A new study further eases fears that the rotavirus vaccine might increase the risk of blocked bowels in infants -- a concern that led to an earlier version of the vaccine being pulled from the market in the United States.
In the report on close to 800,000 doses of the vaccine, which protects against severe diarrhea, vaccinated babies were no more likely to end up in the hospital or emergency room with so-called intussusception -- when one part of the intestine slides inside another like a telescope.
The findings jibe with a recent report that found that hospitalizations for the intestinal problem didn't significantly increase in babies after rotavirus vaccination became routine in 2007 (see Reuters Health story of January 5, 2012).
"We can't rule out that a low-level risk could exist," said researcher Irene Shui, from Harvard Medical School in Boston.
But, "our results do add to the message that even if there was a low-level risk of intussusception, the benefits of the vaccine far outweigh those risks," Shui told Reuters Health.
The initial version of the rotavirus vaccine was introduced in the U.S. in 1998 and pulled the next year following increased reports of intussusception.
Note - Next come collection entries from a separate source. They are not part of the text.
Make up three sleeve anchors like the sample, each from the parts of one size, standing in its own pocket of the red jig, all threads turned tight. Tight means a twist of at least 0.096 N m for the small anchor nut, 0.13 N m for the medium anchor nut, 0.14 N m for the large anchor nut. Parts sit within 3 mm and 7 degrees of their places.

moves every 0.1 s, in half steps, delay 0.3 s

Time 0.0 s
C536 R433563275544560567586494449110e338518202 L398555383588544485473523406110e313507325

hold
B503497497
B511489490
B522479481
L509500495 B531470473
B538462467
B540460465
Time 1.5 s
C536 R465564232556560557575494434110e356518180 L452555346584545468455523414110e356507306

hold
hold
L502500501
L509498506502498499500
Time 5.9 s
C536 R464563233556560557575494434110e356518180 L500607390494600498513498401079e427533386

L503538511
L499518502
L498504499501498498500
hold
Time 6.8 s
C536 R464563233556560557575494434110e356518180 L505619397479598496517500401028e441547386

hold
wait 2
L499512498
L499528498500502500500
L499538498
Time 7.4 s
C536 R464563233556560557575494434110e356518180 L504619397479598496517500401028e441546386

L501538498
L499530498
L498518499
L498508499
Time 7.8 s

The thinking was that the vaccine, a weakened dose of the live virus, might occasionally stimulate an immune response in the intestinal tract and change its shape.
Two newer vaccines, taken orally, didn't increase those risks during pre-approval testing -- but since have been linked to slightly higher-than-usual reports of bowel problems in Mexican and Australian infants.
To see if that would also apply in the U.S., researchers tracked babies recently given the RotaTeq vaccine, produced by Merck, between 2006 and 2010. They compared cases of intussusception in those infants to babies who didn't get the rotavirus vaccine during that time, and to intussusception hospitalizations in 2001 to 2005, before the vaccine was re-introduced -- and found no differences.
In the first month after babies received any of the 787,000 vaccinations, there were 21 cases of intussusception, compared to the 20.9 that would have been expected with no vaccine, based on past records. And after 310,000 first doses of the vaccine, there were seven cases in the next month, compared to the predicted 5.7 cases.
Both of those small differences could have been due to chance, Shui's team reported in the Journal of the American Medical Association on Tuesday.
There were similar numbers of bowel problems in babies who did and didn't get the rotavirus vaccine in the late 2000's -- but there were so few cases in either group that it was hard to compare specific situations, such as the risk of intussusception in the first week after a first vaccine dose.
The study was funded by the Centers for Disease Control and Prevention. One of the authors reported receiving research support from Merck in the study's conflicts of interest disclosure.
The researchers said their results can't rule out the possibility that a slightly increased risk would show up among a bigger sample of vaccinated babies.
"I think it's important for both parents and physicians to realize that vaccines like the rotavirus vaccine have had a tremendous public health benefit, but every treatment or vaccine has some risk," Shui said.
She said that the rotavirus vaccine has prevented up to 50,000 diarrhea hospitalizations each year in the U.S. If there was a small risk of intussusception, similar to that shown in other countries, it would translate to 40 to 60 extra cases of the bowel problem annually.
Dr. Joseph Zickafoose, a pediatrics and communicable diseases researcher at the University of Michigan in Ann Arbor and one of the authors of the earlier study, called the findings "very encouraging" and agreed that the balance of harms and benefits strongly favors vaccination.
The new study, he told Reuters Health, "should reassure families that the rotavirus vaccine is safe and that the benefits of preventing severe illness and ending up in the hospital outweigh any risks, which we don't seem to be finding."